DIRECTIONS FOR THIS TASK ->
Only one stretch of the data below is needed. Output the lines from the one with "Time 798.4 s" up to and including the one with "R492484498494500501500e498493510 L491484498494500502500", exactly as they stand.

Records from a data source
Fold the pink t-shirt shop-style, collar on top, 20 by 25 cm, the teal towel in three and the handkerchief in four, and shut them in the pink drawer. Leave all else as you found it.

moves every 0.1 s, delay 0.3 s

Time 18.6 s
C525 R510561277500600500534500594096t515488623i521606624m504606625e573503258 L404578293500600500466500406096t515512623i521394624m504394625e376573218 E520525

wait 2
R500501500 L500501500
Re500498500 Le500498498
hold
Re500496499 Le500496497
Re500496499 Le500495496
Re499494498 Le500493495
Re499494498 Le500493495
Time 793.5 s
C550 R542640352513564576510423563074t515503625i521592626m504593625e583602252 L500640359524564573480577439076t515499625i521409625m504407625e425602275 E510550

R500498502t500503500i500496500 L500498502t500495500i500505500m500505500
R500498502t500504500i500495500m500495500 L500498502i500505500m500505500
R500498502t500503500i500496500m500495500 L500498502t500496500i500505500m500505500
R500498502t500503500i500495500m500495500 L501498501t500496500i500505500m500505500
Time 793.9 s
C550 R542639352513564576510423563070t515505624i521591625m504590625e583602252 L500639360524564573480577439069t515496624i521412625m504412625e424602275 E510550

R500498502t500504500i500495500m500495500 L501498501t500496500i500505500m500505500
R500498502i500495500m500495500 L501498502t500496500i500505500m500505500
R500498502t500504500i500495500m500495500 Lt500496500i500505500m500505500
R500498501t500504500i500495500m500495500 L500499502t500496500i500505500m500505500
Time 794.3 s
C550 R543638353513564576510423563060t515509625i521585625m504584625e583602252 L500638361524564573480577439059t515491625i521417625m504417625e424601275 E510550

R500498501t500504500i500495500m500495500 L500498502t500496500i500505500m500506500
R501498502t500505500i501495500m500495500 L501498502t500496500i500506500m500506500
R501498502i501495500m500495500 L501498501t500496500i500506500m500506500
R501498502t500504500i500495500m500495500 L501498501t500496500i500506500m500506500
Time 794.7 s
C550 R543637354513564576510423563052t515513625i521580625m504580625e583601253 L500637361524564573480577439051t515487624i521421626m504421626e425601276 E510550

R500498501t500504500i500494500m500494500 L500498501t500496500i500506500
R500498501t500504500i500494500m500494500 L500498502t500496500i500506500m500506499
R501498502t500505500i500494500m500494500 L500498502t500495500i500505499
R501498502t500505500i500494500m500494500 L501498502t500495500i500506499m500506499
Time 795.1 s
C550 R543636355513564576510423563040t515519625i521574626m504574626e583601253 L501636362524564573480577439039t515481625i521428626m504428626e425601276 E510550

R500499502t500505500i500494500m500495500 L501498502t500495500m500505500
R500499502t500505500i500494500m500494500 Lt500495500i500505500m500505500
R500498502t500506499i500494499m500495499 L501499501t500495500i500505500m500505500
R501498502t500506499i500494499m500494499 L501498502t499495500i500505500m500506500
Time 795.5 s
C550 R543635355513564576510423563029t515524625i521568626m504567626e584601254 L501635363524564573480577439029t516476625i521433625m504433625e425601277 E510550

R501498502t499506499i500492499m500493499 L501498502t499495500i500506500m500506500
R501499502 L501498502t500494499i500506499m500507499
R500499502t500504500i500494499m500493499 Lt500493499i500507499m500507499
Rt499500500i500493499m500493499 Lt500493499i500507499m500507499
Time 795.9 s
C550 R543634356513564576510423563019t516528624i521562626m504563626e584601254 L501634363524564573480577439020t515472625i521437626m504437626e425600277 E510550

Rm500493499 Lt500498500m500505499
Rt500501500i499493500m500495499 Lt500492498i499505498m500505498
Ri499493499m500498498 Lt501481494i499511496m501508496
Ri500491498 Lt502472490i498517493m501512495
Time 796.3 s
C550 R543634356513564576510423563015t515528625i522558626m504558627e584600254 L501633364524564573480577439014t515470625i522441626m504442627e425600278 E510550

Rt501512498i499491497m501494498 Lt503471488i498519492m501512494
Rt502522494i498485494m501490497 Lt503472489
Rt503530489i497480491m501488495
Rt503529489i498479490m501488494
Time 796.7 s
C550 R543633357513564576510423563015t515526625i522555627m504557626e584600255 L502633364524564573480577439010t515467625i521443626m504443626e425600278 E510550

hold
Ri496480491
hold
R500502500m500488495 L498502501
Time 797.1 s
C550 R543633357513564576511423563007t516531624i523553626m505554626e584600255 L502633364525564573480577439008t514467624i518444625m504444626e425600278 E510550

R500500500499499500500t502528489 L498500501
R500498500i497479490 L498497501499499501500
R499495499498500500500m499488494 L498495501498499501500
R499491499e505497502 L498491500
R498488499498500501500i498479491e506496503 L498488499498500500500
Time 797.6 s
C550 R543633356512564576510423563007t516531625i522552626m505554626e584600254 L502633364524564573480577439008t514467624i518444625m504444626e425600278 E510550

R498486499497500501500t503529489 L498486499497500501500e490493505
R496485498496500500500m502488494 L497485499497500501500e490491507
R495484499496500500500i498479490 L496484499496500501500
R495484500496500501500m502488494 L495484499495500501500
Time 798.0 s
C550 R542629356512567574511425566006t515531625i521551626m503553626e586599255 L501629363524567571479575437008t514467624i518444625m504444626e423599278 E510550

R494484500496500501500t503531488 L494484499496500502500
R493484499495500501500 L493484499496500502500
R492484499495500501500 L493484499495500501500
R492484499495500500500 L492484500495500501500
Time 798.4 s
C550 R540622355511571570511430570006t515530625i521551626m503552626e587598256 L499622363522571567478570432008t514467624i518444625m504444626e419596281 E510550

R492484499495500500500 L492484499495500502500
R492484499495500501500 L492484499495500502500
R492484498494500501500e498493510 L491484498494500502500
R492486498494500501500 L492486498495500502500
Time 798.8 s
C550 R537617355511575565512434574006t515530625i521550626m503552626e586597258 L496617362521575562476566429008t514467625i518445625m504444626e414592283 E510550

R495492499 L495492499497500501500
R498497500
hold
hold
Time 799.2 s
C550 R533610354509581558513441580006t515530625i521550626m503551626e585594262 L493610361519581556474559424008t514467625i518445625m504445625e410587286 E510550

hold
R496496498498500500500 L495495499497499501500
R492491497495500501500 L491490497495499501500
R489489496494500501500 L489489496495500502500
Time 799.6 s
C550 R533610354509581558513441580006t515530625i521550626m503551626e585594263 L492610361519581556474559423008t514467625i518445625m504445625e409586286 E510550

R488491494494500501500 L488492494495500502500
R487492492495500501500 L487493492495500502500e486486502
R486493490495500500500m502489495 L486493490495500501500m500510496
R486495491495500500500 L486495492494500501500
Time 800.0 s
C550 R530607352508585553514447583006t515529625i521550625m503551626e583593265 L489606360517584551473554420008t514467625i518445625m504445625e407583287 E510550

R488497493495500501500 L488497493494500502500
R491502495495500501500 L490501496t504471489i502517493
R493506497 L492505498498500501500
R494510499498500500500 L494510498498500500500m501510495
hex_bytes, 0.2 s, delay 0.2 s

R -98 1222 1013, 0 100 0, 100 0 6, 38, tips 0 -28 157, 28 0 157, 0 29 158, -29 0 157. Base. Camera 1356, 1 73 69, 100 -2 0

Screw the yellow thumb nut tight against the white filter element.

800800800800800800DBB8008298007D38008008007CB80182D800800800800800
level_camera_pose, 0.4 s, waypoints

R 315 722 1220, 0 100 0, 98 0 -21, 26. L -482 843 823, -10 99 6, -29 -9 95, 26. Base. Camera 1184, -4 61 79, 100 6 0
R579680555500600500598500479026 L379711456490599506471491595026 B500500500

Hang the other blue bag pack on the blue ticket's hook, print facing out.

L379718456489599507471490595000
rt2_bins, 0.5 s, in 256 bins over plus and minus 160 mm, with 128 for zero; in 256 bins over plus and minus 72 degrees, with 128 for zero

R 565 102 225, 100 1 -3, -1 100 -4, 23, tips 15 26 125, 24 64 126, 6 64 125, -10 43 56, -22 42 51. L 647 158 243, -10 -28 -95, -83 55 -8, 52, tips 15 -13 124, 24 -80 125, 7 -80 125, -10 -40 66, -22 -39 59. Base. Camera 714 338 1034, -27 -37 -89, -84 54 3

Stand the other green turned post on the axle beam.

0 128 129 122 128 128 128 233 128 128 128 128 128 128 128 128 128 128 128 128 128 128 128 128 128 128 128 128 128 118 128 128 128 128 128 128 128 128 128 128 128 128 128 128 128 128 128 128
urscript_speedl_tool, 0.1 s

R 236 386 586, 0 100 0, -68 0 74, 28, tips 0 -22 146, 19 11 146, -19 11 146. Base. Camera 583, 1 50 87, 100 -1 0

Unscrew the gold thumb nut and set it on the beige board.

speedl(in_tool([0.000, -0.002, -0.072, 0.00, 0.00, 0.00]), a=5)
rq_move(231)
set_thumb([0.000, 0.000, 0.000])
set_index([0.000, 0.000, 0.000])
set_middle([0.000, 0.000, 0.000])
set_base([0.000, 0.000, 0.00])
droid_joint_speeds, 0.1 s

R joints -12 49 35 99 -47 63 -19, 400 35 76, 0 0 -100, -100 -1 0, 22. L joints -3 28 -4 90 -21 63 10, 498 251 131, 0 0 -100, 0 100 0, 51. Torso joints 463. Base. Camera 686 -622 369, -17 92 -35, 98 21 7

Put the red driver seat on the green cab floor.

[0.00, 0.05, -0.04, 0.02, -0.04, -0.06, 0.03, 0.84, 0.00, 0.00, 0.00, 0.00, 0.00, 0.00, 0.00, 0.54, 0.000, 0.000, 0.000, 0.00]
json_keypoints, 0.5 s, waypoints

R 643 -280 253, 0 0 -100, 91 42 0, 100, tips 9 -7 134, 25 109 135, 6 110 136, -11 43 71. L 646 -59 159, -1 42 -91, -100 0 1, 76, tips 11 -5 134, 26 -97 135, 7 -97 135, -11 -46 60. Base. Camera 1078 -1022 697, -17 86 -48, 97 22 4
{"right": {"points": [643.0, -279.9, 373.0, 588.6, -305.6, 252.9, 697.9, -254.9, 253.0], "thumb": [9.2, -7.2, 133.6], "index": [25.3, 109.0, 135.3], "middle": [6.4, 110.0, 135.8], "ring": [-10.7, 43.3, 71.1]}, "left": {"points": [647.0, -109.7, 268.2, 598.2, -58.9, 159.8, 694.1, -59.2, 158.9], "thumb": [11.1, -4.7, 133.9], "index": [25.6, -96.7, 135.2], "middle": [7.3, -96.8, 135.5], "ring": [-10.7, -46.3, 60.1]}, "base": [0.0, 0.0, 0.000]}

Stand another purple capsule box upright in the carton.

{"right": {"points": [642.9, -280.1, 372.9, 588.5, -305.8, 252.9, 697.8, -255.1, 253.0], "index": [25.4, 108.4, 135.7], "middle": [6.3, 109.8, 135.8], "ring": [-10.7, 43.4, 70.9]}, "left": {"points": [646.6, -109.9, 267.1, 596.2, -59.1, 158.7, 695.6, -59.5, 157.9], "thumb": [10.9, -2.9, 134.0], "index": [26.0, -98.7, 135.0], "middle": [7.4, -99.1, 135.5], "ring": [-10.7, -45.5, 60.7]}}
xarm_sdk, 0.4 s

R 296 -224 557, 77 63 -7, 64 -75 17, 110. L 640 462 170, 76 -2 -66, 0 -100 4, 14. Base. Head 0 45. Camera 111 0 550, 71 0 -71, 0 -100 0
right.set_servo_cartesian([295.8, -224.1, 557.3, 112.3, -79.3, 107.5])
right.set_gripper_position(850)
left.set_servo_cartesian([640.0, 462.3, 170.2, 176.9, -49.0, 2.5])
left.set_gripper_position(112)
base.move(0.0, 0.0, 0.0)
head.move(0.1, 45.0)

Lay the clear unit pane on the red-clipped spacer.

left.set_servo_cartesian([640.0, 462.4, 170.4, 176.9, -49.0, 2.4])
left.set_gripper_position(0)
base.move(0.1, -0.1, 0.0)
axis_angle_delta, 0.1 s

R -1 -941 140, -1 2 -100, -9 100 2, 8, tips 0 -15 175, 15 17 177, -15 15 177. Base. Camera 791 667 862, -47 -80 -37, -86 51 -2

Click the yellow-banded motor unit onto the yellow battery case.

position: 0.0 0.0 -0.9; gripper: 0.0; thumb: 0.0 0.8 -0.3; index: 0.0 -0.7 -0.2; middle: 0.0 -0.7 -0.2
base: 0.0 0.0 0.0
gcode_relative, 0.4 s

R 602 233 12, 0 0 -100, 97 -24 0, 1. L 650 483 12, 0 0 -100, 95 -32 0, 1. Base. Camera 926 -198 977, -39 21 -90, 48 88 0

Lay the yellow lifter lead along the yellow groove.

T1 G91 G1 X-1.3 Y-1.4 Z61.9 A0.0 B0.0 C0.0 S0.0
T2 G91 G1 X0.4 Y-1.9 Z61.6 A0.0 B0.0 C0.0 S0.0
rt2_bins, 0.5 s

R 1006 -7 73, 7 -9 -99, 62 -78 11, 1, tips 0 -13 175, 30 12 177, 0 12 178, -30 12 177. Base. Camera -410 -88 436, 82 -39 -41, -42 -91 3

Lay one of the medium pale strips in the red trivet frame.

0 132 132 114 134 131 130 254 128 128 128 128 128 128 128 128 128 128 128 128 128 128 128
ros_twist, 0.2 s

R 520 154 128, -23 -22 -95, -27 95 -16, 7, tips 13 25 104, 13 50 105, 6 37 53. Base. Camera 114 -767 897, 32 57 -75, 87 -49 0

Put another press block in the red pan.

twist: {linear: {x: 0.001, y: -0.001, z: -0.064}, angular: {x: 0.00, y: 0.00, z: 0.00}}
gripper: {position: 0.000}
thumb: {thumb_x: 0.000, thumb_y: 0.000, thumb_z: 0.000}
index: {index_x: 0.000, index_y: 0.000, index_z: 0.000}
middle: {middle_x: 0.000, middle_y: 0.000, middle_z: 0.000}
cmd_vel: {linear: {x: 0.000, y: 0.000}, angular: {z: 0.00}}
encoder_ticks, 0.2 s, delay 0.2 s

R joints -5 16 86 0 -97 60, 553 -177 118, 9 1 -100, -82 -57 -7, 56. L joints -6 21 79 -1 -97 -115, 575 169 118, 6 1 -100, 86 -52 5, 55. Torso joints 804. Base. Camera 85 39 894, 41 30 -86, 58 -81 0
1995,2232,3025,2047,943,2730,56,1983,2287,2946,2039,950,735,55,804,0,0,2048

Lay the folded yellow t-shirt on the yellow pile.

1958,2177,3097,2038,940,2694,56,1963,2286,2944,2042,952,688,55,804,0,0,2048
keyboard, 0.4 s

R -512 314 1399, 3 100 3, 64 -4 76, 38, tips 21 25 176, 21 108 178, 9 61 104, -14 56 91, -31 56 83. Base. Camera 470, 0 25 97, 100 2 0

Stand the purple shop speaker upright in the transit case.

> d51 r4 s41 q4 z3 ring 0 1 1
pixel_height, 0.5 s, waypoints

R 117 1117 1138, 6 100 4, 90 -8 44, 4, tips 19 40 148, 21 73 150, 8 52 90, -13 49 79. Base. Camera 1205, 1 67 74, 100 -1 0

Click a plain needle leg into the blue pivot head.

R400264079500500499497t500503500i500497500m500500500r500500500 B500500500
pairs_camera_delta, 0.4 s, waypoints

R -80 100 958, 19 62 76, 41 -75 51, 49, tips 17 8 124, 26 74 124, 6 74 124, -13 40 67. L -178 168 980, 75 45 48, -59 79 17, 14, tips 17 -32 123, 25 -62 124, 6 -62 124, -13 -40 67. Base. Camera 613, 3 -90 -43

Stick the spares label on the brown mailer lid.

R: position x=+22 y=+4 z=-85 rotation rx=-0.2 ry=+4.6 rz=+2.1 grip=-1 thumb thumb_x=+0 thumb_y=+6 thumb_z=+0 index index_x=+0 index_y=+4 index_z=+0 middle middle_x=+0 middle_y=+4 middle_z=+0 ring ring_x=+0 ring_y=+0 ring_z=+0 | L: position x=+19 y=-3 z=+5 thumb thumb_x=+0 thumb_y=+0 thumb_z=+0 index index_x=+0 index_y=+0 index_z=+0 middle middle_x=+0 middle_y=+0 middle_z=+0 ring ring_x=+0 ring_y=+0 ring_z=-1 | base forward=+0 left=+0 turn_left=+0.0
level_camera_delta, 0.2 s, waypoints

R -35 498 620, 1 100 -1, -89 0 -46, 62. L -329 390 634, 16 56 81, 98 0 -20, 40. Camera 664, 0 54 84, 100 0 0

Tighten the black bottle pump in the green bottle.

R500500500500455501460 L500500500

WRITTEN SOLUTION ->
Time 798.4 s
C550 R540622355511571570511430570006t515530625i521551626m503552626e587598256 L499622363522571567478570432008t514467624i518444625m504444626e419596281 E510550

R492484499495500500500 L492484499495500502500
R492484499495500501500 L492484499495500502500
R492484498494500501500e498493510 L491484498494500502500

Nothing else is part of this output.